2 files changed, 109 insertions, 0 deletions

diff --git a/Documentation/00-INDEX b/Documentation/00-INDEX
index 06b982affe76..dd10b51b4e65 100644
--- a/Documentation/00-INDEX
+++ b/Documentation/00-INDEX
@@ -250,6 +250,8 @@ numastat.txt
         - info on how to read Numa policy hit/miss statistics in sysfs.
 oops-tracing.txt
         - how to decode those nasty internal kernel error dump messages.
+padata.txt
+        - An introduction to the "padata" parallel execution API
 parisc/
         - directory with info on using Linux on PA-RISC architecture.
 parport.txt
diff --git a/Documentation/padata.txt b/Documentation/padata.txt
new file mode 100644
index 000000000000..269d7d0d8335
--- /dev/null
+++ b/Documentation/padata.txt
@@ -0,0 +1,107 @@
+The padata parallel execution mechanism
+Last updated for 2.6.34
+
+Padata is a mechanism by which the kernel can farm work out to be done in
+parallel on multiple CPUs while retaining the ordering of tasks.  It was
+developed for use with the IPsec code, which needs to be able to perform
+encryption and decryption on large numbers of packets without reordering
+those packets.  The crypto developers made a point of writing padata in a
+sufficiently general fashion that it could be put to other uses as well.
+
+The first step in using padata is to set up a padata_instance structure for
+overall control of how tasks are to be run:
+
+    #include <linux/padata.h>
+
+    struct padata_instance *padata_alloc(const struct cpumask *cpumask,
+                                         struct workqueue_struct *wq);
+
+The cpumask describes which processors will be used to execute work
+submitted to this instance.  The workqueue wq is where the work will
+actually be done; it should be a multithreaded queue, naturally.
+
+There are functions for enabling and disabling the instance:
+
+    void padata_start(struct padata_instance *pinst);
+    void padata_stop(struct padata_instance *pinst);
+
+These functions literally do nothing beyond setting or clearing the
+"padata_start() was called" flag; if that flag is not set, other functions
+will refuse to work.
+
+The list of CPUs to be used can be adjusted with these functions:
+
+    int padata_set_cpumask(struct padata_instance *pinst,
+                           cpumask_var_t cpumask);
+    int padata_add_cpu(struct padata_instance *pinst, int cpu);
+    int padata_remove_cpu(struct padata_instance *pinst, int cpu);
+
+Changing the CPU mask has the look of an expensive operation, though, so it
+probably should not be done with great frequency.
+
+Actually submitting work to the padata instance requires the creation of a
+padata_priv structure:
+
+    struct padata_priv {
+        /* Other stuff here... */
+        void                    (*parallel)(struct padata_priv *padata);
+        void                    (*serial)(struct padata_priv *padata);
+    };
+
+This structure will almost certainly be embedded within some larger
+structure specific to the work to be done.  Most its fields are private to
+padata, but the structure should be zeroed at initialization time, and the
+parallel() and serial() functions should be provided.  Those functions will
+be called in the process of getting the work done as we will see
+momentarily.
+
+The submission of work is done with:
+
+    int padata_do_parallel(struct padata_instance *pinst,
+                           struct padata_priv *padata, int cb_cpu);
+
+The pinst and padata structures must be set up as described above; cb_cpu
+specifies which CPU will be used for the final callback when the work is
+done; it must be in the current instance's CPU mask.  The return value from
+padata_do_parallel() is a little strange; zero is an error return
+indicating that the caller forgot the padata_start() formalities.  -EBUSY
+means that somebody, somewhere else is messing with the instance's CPU
+mask, while -EINVAL is a complaint about cb_cpu not being in that CPU mask.
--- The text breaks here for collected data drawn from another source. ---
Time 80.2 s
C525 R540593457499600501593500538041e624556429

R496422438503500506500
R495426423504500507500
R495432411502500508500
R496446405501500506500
+If all goes well, this function will return -EINPROGRESS, indicating that
+the work is in progress.
+
+Each task submitted to padata_do_parallel() will, in turn, be passed to
+exactly one call to the above-mentioned parallel() function, on one CPU, so
+true parallelism is achieved by submitting multiple tasks.  Despite the
+fact that the workqueue is used to make these calls, parallel() is run with
+software interrupts disabled and thus cannot sleep.  The parallel()
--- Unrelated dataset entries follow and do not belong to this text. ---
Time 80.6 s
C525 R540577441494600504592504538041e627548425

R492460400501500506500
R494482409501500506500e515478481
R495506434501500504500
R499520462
+function gets the padata_priv structure pointer as its lone parameter;
+information about the actual work to be done is probably obtained by using
+container_of() to find the enclosing structure.
+
+Note that parallel() has no return value; the padata subsystem assumes that
+parallel() will take responsibility for the task from this point.  The work
+need not be completed during this call, but, if parallel() leaves work
+outstanding, it should be prepared to be called again with a new job before
+the previous one completes.  When a task does complete, parallel() (or
+whatever function actually finishes the job) should inform padata of the
+fact with a call to:
+
+    void padata_do_serial(struct padata_priv *padata);
+
+At some point in the future, padata_do_serial() will trigger a call to the
+serial() function in the padata_priv structure.  That call will happen on
+the CPU requested in the initial call to padata_do_parallel(); it, too, is
+done through the workqueue, but with local software interrupts disabled.
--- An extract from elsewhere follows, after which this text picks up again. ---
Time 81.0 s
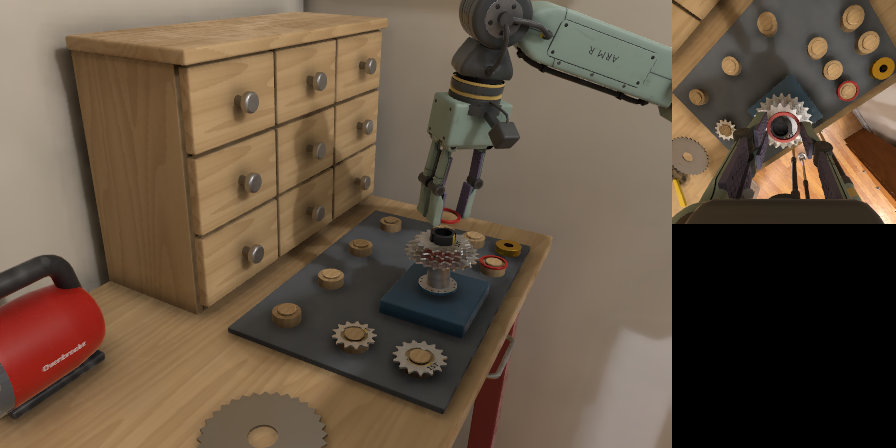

+Note that this call may be deferred for a while since the padata code takes
+pains to ensure that tasks are completed in the order in which they were
+submitted.
+
+The one remaining function in the padata API should be called to clean up
+when a padata instance is no longer needed:
+
+    void padata_free(struct padata_instance *pinst);
+
+This function will busy-wait while any remaining tasks are completed, so it
+might be best not to call it while there is work outstanding.  Shutting
+down the workqueue, if necessary, should be done separately.